In this case BRAC approached the Railway with a proposal to alter the terms of an existing collective bargaining agreement. It is not disputed that the issue of including Districts 44 and 45 was not presented in the ensuing negotiations concerning BRAC’s proposed consolidation of seniority districts. By agreeing to negotiate with BRAC on this issue, the Railway did not assume a duty to examine the motives of the union in seeking to consolidate some districts while excluding others. Were such a duty imposed in collective bargaining situations, employers would become guarantors to employees that their union is representing their interests in a good faith and non-arbitrary manner. As stated by this court in Coleman v. Kroger Co., 399 F.Supp. 724, 731, 732 (W.D.Va.1975).

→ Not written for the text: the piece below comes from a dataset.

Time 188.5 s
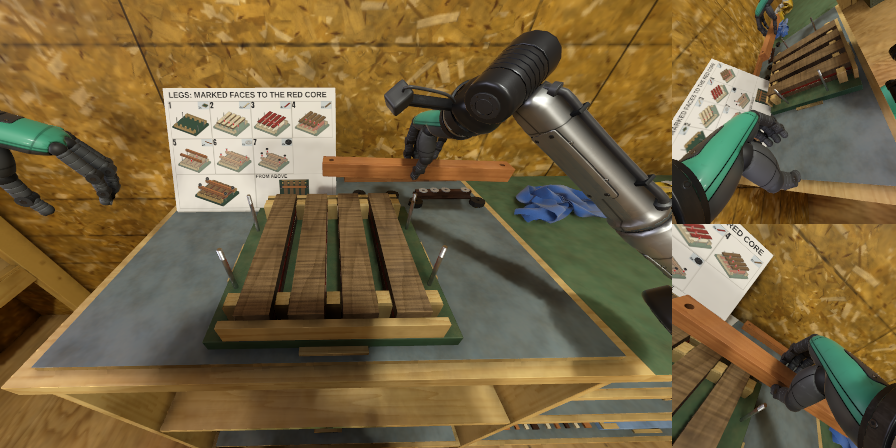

“[the employer is] expected to represent its own interests which would normally be antagonistic to those of its union em*202ployees. [The employer] could be expected to look to the unions to represent their members’ best interests, and if the union failed in this respect the court perceives no basis for holding [the employer] liable with the unions.
Cf. Hines v. Anchor Motor Freight, Inc., 424 U.S. 554, 96 S.Ct. 1048, 47 L.Ed.2d 55 (1976); Vaca v. Sipes, 386 U.S. 171, 87 S.Ct. 903, 17 L.Ed.2d 842 (1967).
To grant summary judgment, it must be shown that the pleadings and affidavits reveal no genuine issue as to any material fact and that the moving party is entitled to a judgment as a matter of law. Fed.R.Civ.P. 56(c); Kipps v. Ewell, 538 F.2d 564, 566 (4th Cir. 1976). There being nothing of record to implicate the Railway in concerted discriminatory activities with BRAC concerning the consolidation of seniority districts, summary judgment will be granted for the Railway.1 For the reasons stated in the court’s’ opinion of November 1, 1977, BRAC’s renewed motion for summary judgment is denied.